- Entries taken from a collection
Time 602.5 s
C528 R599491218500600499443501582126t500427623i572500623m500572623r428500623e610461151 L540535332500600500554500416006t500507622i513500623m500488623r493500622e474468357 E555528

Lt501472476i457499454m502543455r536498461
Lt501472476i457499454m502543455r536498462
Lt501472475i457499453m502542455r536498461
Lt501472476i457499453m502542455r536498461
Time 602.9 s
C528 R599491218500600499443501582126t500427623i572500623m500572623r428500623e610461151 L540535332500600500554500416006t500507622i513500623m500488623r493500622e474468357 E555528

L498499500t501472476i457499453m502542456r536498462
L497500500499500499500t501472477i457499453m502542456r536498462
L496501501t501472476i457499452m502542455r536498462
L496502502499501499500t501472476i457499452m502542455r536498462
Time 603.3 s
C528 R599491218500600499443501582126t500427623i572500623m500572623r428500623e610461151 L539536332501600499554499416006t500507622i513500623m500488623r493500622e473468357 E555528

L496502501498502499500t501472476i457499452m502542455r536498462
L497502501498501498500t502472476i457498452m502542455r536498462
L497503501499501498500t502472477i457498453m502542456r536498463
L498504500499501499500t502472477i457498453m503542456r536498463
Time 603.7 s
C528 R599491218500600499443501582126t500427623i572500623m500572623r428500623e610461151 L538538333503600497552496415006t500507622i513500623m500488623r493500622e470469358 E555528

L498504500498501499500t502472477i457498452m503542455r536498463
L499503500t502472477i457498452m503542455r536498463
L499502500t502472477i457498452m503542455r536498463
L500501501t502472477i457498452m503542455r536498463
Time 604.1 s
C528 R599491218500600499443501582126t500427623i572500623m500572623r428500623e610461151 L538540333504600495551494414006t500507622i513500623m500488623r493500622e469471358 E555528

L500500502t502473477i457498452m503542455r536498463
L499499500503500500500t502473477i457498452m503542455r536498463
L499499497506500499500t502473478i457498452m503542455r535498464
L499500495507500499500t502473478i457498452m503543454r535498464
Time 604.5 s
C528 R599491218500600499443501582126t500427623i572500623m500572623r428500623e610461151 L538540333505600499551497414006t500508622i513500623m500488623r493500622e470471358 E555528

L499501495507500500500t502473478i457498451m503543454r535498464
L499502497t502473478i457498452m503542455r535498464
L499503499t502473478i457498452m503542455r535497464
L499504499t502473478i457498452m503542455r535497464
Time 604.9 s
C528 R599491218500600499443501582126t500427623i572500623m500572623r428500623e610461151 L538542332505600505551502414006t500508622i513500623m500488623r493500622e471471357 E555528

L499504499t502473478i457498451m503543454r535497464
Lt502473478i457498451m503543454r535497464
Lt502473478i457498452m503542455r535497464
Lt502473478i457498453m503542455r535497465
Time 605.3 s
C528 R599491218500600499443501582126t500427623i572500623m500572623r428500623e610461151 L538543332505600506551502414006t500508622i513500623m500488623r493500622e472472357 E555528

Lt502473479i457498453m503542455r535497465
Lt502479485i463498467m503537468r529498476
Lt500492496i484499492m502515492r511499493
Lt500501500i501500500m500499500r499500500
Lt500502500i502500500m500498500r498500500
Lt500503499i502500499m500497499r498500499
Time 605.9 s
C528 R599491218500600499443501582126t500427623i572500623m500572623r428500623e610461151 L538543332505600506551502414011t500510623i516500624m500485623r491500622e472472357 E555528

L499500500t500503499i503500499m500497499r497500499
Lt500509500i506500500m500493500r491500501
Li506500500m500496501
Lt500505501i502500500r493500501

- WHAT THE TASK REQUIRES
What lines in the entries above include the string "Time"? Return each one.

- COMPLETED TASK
Time 602.5 s
Time 602.9 s
Time 603.3 s
Time 603.7 s
Time 604.1 s
Time 604.5 s
Time 604.9 s
Time 605.3 s
Time 605.9 s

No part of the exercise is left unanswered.